Embodiment 1-2 to embodiment 1-5
The reagent type and dosage in (2) precultivation medium are changed the step, observation different additive combination is to preculture
The influence of stem section melting brown rate and growing state.The precultivation medium that each embodiment uses is with MS+0.5mg/L 6-BA+
Based on 0.5mg/L NAA+2.0mg/L KT, other cultural methods the results are shown in Table 1 with embodiment 1-1.
Table 1
As can be seen from Table 1, compared with embodiment 1-1, change the additional amount of PVP and active carbon, cover mulberry preculture stem section
Melting brown rate is risen, the decline of ratio shared by normal stem section.Illustrate that PVP and active carbon, which is added, is able to suppress browning.

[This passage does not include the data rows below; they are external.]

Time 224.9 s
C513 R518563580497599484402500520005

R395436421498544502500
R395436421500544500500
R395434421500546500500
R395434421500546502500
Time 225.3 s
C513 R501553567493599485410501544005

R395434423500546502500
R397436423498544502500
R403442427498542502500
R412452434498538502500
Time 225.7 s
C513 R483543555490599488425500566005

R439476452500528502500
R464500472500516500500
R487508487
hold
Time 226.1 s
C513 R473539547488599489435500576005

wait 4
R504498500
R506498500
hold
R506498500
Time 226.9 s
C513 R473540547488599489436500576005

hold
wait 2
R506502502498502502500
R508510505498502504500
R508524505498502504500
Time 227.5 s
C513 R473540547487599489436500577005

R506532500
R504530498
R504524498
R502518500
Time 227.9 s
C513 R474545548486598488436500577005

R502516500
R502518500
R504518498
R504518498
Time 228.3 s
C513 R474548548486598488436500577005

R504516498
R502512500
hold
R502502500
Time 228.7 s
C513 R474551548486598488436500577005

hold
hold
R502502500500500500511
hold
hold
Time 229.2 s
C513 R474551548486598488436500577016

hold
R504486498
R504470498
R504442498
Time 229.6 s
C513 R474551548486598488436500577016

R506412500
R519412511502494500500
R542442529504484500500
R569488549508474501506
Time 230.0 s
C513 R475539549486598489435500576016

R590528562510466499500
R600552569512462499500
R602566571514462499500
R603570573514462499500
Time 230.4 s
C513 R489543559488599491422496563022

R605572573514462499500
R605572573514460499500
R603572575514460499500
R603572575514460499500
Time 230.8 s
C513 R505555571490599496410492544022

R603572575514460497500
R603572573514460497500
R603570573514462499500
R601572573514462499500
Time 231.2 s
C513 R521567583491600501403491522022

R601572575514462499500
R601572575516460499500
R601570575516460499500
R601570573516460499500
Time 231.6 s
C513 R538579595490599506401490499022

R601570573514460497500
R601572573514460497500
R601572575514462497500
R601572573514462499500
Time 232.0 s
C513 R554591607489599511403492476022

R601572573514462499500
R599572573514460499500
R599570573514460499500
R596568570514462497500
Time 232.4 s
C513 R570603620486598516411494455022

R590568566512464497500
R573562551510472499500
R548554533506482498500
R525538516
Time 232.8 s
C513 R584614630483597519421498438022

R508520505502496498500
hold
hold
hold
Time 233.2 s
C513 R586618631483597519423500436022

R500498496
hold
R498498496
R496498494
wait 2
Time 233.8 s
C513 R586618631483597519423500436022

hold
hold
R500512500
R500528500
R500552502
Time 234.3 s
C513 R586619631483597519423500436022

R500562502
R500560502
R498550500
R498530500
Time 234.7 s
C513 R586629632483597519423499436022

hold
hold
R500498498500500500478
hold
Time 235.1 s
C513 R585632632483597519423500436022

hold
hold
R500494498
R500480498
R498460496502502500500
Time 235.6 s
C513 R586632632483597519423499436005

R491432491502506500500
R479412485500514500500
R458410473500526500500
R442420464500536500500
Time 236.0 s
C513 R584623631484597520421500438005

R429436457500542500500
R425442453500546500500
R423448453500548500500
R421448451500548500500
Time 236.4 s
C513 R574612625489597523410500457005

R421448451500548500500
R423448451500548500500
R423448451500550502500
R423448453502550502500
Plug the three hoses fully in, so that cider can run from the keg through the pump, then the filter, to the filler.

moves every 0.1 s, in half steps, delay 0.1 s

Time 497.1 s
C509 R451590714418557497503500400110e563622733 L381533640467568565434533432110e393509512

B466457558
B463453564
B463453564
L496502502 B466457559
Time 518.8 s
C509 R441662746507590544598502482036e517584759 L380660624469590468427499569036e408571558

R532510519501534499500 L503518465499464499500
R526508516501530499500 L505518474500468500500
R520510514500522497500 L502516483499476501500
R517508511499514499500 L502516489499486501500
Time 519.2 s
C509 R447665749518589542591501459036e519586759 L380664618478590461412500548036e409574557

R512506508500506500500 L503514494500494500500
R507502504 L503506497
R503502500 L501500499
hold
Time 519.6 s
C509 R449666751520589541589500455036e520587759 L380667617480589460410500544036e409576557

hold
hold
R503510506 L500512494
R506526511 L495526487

Embodiment 2-1 to embodiment 2-27
It changes the step the dosage of the colchicine in pre-incubation time and step (3) induced medium in (2) and lures
Lead incubation time.Chromosome Analysis is carried out after Fiber differentiation and Multiplying culture, and Multiple Buds are determined using flow cytometer
Chromosome number, and the tetraploid in Multiple Buds and chimera percentage is calculated.Other cultural methods are the same as embodiment 1-
1, it the results are shown in Table 2.
Table 2
As can be seen from Table 2, pre-incubation time and Fiber differentiation overlong time or too short, are unable to get tetraploid.Meanwhile
When the additional amount of colchicine 20~50mg/L change when, also will affect tetraploid proportion.Therefore by pre-incubation time
It is controlled at 3 days with the Fiber differentiation time, and colchicine concentration is controlled in 30mg/L, can obtained in the stem section after induction
To the higher tetraploid of ratio.
The above description is merely a specific embodiment, but scope of protection of the present invention is not limited thereto, any
Those familiar with the art in the technical scope disclosed by the present invention, can easily think of the change or the replacement, and should all contain
Lid is within protection scope of the present invention.Therefore, protection scope of the present invention should be based on the protection scope of the described claims.